Сейчас четверг, вторая половина дня. Группа мужчин сидит в конференц-зале с голыми стенами. Время терапии. Обычно участников шесть-семь человек, но некоторые вышли из зала, потому что не хотели фотографироваться или давать интервью.

У Билла проблем с гласностью. Это белый мужчина с татуировками и довольно опасного вида, приговоренный к прохождению курса психотерапии. Он рассказывает, что всего один раз случилось, что жена «попала под телик». Ему доводилось и раньше сидеть в тюрьме, но всегда после нанесения побоев мужчинам. Он всегда считал, что бить мужчин и женщин – это разные вещи и что дело чести – не поднимать руку на женщин.
– Тебе ведь не нужно было применять насилие до тех пор, пока ты контролировал ситуацию, – предполагает Сара.
И тут Билл рассказывает о том, что случилось в субботу утром.
– Мне позвонила дочь и сказала, что новый приятель моей жены ей угрожал. И знаете, что я сделал?

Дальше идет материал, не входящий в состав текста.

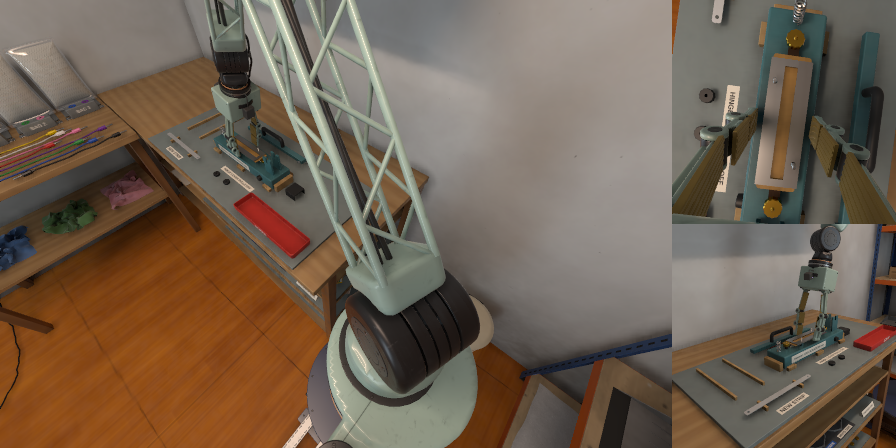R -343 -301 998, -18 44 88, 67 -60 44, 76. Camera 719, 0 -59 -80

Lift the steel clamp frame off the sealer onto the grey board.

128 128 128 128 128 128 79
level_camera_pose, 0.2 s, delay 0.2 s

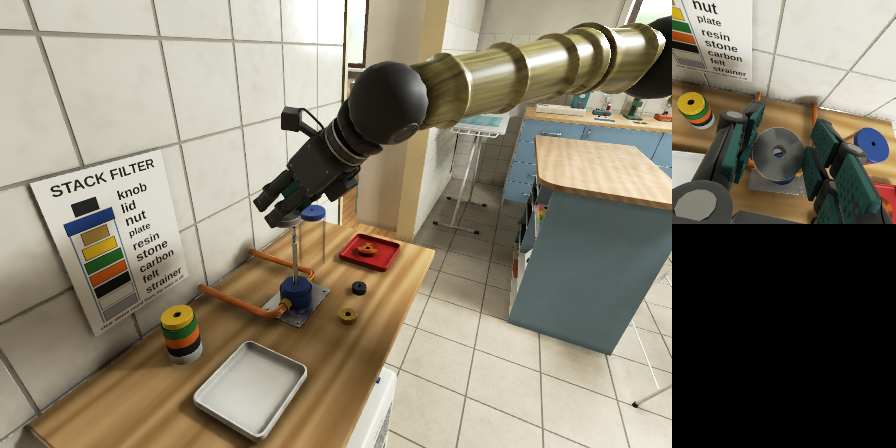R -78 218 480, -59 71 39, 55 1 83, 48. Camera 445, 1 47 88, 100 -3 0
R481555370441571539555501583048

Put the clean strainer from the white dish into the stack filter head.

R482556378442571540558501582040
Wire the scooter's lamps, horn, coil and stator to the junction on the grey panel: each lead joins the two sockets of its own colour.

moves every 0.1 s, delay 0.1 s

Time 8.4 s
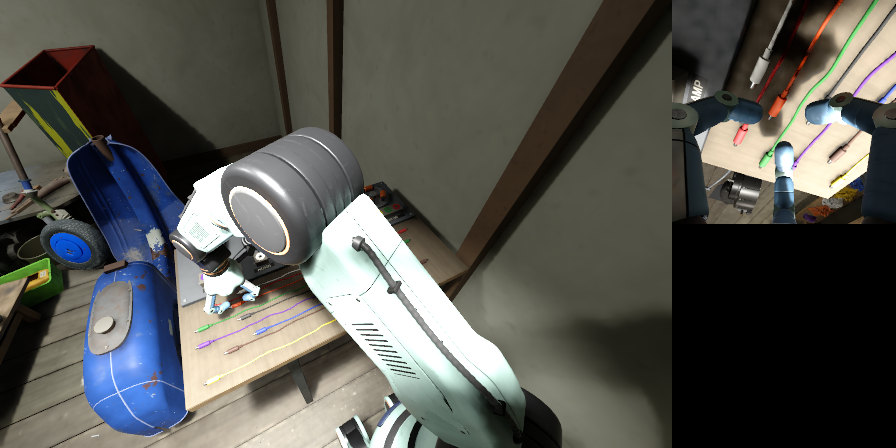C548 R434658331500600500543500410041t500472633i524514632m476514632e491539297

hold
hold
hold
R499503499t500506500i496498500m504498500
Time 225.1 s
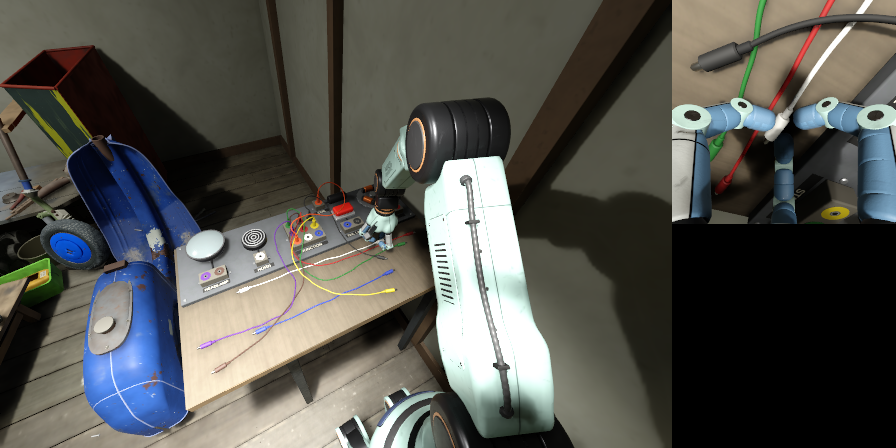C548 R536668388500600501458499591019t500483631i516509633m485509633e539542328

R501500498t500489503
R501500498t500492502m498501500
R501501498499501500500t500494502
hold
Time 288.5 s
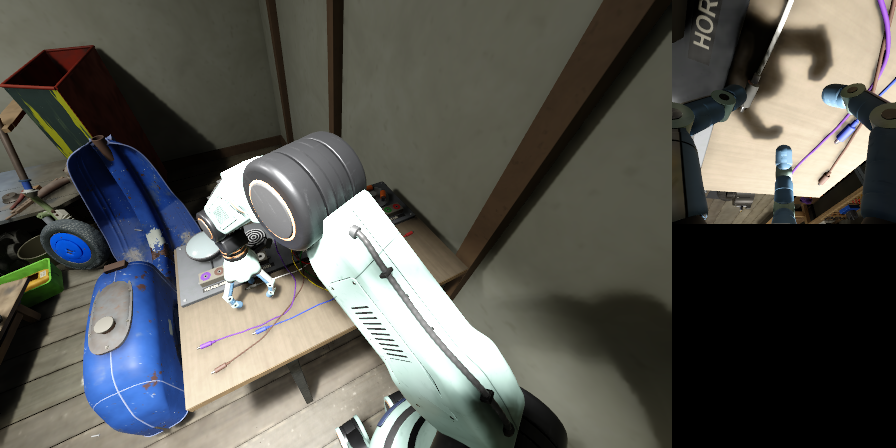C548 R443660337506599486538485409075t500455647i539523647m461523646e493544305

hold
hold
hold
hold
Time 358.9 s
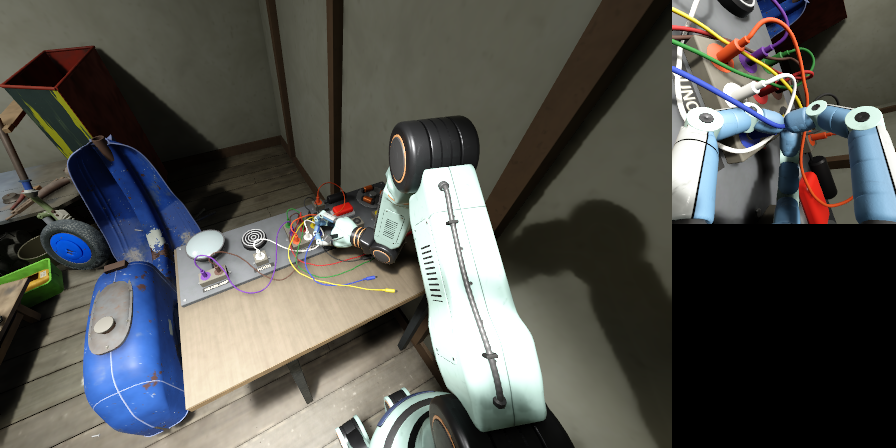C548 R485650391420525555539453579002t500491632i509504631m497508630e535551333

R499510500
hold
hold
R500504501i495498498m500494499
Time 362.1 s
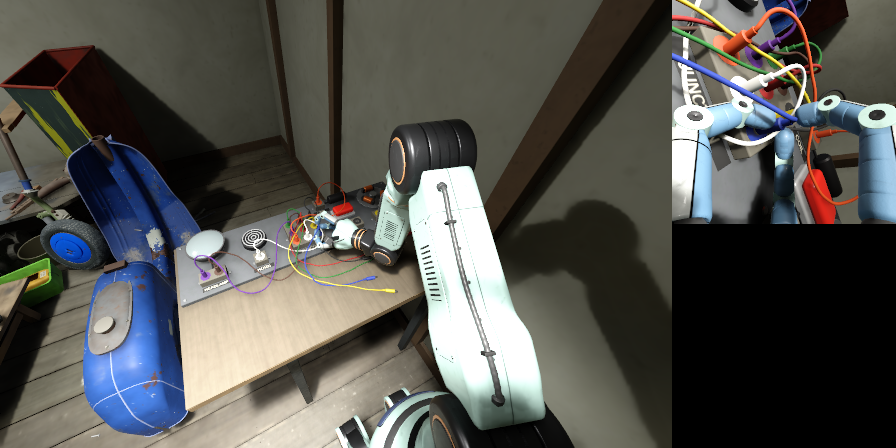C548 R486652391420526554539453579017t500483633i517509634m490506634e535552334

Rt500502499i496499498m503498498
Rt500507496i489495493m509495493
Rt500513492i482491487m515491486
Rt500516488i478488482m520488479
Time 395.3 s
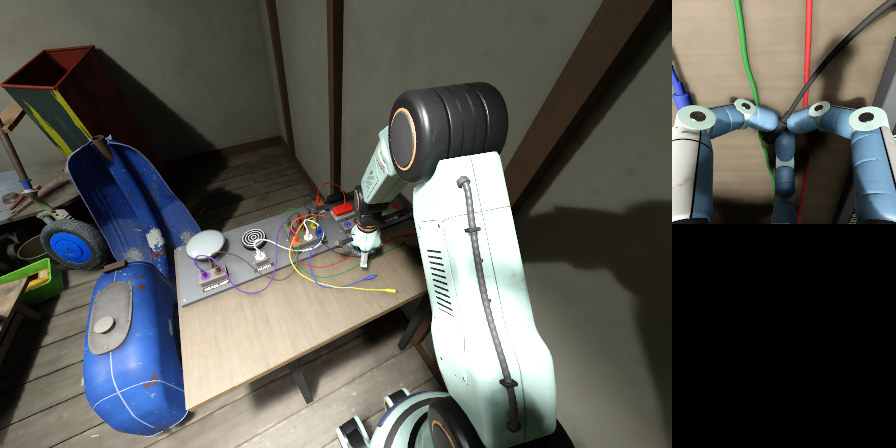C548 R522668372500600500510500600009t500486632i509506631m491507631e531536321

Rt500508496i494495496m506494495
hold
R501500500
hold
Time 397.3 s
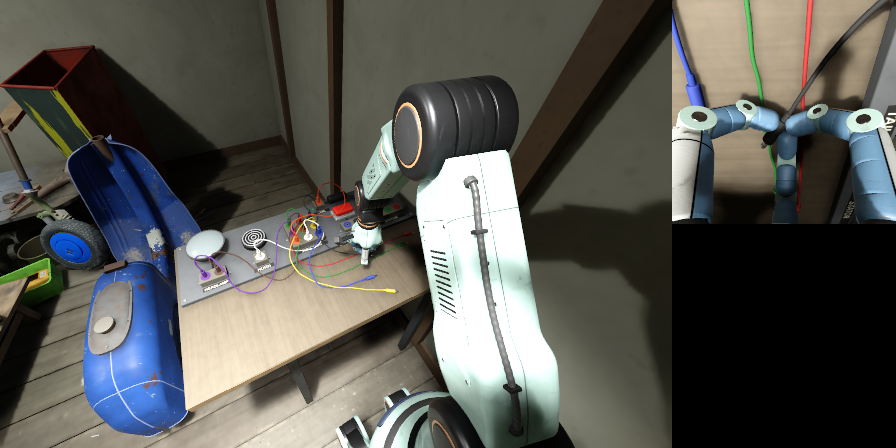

Он с гордостью оглядывает окружающих. Все отрицательно качают головами.
– Я позвонил в полицию! Раньше я бы такого ни за что не сделал. Я бы взял свою бейсбольную биту, поехал бы к ним – и сидел бы сейчас в кутузке.
Билл, конечно, поехал к жене домой, но только когда туда уже прибыли полицейские. Он наорал на полисменов и обругал их за то, что они не восприняли всерьез его обвинения в адрес приятеля жены, в то время как с дочерью ничего страшного не произошло. Возможно, происшествие даже было спровоцировано. Сейчас идет бракоразводный процесс, и жена наверняка хорошо знает, на какие кнопки давить, чтобы вызвать взрыв насилия со стороны Билла.

Но на Сару Браммер не производит впечатления образ действий Билла.
– Всегда будут происходить вещи, которые будут тебя бесить. Нормальные люди в такой ситуации действовали бы совершенно иначе.
Она чертит линию на доске. У левого конца линии пишет «неагрессивный», у правого – «сверхагрессивный».
– Куда на этой шкале можно поместить Билла? – спрашивает она.

Сара утверждает, что многие склонные к насилию мужчины весьма ее уважают и что им она может говорить почти все что угодно.

Сам Билл склонен поместить себя куда-то ближе к середине, в то время как один из участников ставит его за пределами шкалы, еще правее, чем «сверхагрессивный».
– То есть, полная задница, придурок, – делает вывод Сара.
Билл, похоже, на это не обижается. Сара утверждает, что многие склонные к насилию мужчины весьма ее уважают и что им она может говорить почти все что угодно. Есть даже психически больные правонарушители, по поводу которых не существует ни малейшей надежды на то, что психотерапия им поможет, но которые, тем не менее, каждую неделю приходят на занятия сариной группы.
– Ну, так я, по крайней мере, могу присматривать за ними.
«Выписке» подлежит мужчина, который принял участие во всех встречах курса и составил для себя план действий во избежание насилия, на которого больше не заявляли в полицию, который перестал говорить скабрезности о женщинах и который – если в том есть необходимость – может нормально общаться со своей женой или подругой.

Покидая «Синерджи Сервисез», видим объявление рядом с входной дверью: «В этих помещениях ношение любых видов оружия, включая скрытое от глаз ручное огнестрельное, строго запрещено».
М-да, спасибо. Так оно, пожалуй, побезопаснее будет.